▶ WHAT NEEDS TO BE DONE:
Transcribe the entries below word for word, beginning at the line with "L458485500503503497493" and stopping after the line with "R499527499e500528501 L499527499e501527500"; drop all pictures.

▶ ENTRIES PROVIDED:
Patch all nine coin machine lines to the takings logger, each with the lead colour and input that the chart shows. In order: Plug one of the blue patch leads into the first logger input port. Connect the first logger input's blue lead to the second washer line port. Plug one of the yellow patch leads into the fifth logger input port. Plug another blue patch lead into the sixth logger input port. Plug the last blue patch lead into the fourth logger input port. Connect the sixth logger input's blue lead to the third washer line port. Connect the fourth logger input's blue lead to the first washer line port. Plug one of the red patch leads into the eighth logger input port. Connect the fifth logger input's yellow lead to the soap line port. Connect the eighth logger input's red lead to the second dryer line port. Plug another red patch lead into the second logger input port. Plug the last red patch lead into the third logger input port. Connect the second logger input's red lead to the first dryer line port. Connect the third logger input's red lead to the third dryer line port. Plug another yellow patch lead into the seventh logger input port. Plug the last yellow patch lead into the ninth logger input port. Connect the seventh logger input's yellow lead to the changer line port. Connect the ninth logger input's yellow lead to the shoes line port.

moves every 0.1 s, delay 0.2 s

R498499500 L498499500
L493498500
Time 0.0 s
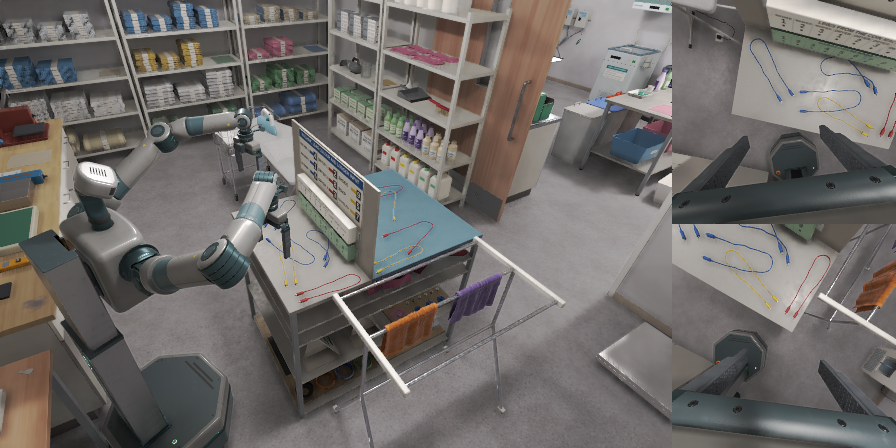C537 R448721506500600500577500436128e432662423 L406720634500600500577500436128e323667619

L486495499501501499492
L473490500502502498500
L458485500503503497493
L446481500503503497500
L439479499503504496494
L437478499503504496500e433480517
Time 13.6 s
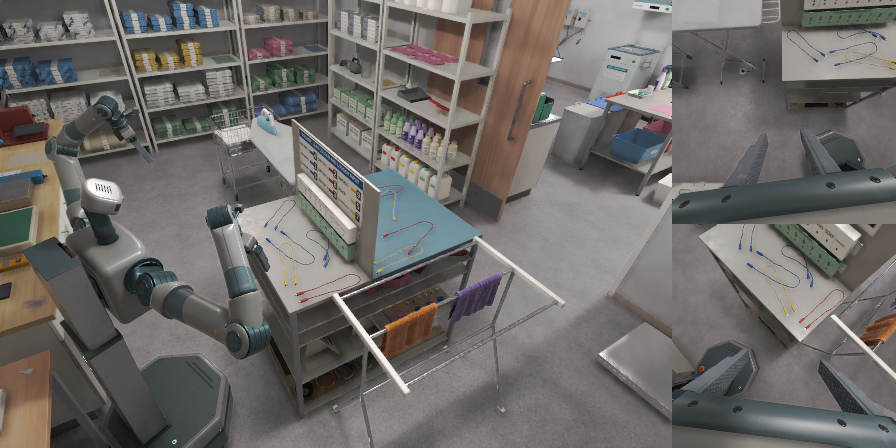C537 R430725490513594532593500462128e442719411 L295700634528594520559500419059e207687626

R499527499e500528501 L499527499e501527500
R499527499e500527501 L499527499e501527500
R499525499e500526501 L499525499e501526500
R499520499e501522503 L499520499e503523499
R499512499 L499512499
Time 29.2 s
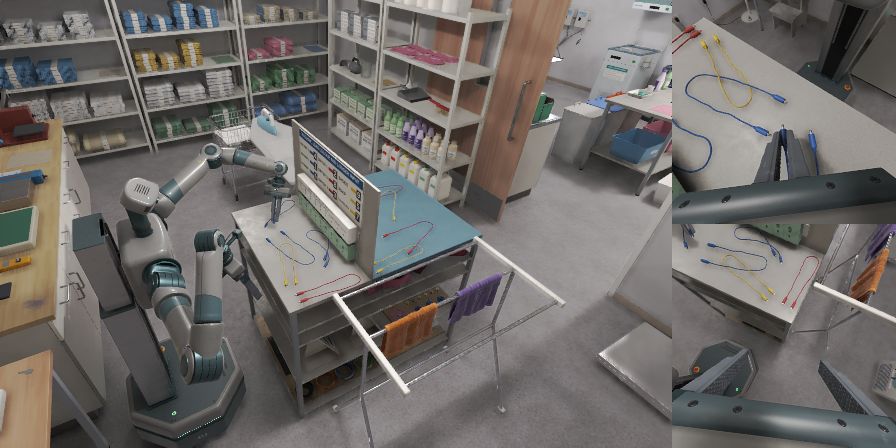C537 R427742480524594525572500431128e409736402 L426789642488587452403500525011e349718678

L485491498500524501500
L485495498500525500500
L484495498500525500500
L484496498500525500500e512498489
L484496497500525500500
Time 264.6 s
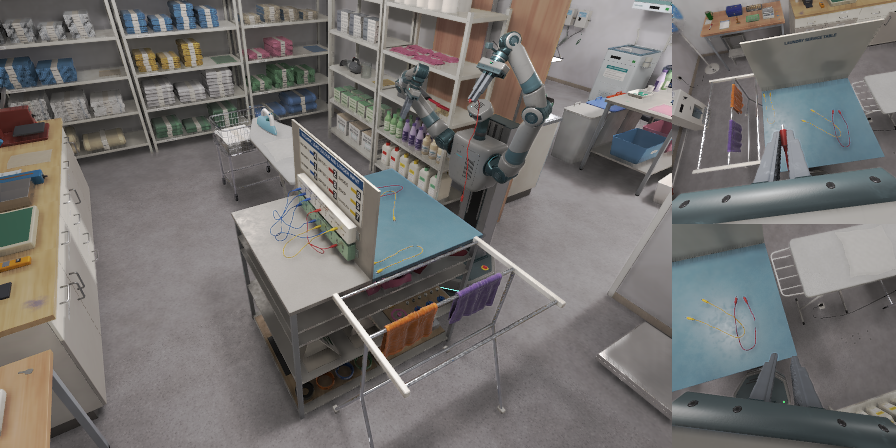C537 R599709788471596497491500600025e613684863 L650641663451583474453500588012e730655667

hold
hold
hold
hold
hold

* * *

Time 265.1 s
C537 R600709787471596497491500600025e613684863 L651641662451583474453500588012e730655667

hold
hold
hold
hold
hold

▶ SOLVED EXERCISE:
L458485500503503497493
L446481500503503497500
L439479499503504496494
L437478499503504496500e433480517
Time 13.6 s
C537 R430725490513594532593500462128e442719411 L295700634528594520559500419059e207687626

R499527499e500528501 L499527499e501527500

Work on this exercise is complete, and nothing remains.